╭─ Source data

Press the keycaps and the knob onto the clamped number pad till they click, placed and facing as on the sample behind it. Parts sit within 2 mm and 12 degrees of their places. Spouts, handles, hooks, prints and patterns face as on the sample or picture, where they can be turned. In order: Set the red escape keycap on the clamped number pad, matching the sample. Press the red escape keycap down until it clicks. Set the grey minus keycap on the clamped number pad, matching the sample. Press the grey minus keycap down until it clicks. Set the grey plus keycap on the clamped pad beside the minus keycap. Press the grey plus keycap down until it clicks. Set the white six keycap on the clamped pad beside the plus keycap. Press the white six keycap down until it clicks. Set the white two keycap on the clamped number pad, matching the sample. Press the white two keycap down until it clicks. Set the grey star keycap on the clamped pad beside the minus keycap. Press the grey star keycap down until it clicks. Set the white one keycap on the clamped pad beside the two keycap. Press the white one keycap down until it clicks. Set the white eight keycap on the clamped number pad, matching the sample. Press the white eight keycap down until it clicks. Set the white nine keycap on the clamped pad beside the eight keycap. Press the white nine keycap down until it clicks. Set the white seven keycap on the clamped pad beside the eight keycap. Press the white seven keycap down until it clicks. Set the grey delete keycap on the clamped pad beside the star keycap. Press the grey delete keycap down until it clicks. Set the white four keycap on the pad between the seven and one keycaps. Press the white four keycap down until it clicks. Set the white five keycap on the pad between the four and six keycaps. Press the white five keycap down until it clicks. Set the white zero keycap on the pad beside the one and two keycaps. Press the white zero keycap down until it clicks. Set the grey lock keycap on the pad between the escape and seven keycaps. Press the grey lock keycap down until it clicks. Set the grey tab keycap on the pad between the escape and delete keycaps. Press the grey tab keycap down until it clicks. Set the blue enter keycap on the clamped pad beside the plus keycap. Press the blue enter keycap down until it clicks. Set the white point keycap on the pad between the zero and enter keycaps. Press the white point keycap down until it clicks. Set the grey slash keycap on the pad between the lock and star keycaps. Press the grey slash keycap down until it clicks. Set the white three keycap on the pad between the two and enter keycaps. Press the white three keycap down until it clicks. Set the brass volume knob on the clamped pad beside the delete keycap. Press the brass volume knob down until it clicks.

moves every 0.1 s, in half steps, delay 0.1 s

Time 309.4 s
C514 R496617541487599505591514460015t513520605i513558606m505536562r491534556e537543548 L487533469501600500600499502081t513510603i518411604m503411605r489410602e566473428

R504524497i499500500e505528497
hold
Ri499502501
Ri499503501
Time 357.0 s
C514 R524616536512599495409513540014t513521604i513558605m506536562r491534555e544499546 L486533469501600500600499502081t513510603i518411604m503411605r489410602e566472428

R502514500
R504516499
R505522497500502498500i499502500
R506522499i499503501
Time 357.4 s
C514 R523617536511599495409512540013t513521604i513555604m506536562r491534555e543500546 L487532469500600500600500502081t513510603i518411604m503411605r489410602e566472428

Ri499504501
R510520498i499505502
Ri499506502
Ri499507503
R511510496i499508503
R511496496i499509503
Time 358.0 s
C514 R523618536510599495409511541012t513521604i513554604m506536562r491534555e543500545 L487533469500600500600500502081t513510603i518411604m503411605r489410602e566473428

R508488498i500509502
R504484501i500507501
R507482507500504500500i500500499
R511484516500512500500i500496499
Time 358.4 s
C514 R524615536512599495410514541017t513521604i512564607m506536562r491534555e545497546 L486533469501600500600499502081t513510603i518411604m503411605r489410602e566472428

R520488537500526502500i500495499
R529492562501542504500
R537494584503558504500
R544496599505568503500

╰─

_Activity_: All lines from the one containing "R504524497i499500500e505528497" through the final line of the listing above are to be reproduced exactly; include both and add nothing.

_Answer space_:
R504524497i499500500e505528497
hold
Ri499502501
Ri499503501
Time 357.0 s
C514 R524616536512599495409513540014t513521604i513558605m506536562r491534555e544499546 L486533469501600500600499502081t513510603i518411604m503411605r489410602e566472428

R502514500
R504516499
R505522497500502498500i499502500
R506522499i499503501
Time 357.4 s
C514 R523617536511599495409512540013t513521604i513555604m506536562r491534555e543500546 L487532469500600500600500502081t513510603i518411604m503411605r489410602e566472428

Ri499504501
R510520498i499505502
Ri499506502
Ri499507503
R511510496i499508503
R511496496i499509503
Time 358.0 s
C514 R523618536510599495409511541012t513521604i513554604m506536562r491534555e543500545 L487533469500600500600500502081t513510603i518411604m503411605r489410602e566473428

R508488498i500509502
R504484501i500507501
R507482507500504500500i500500499
R511484516500512500500i500496499
Time 358.4 s
C514 R524615536512599495410514541017t513521604i512564607m506536562r491534555e545497546 L486533469501600500600499502081t513510603i518411604m503411605r489410602e566472428

R520488537500526502500i500495499
R529492562501542504500
R537494584503558504500
R544496599505568503500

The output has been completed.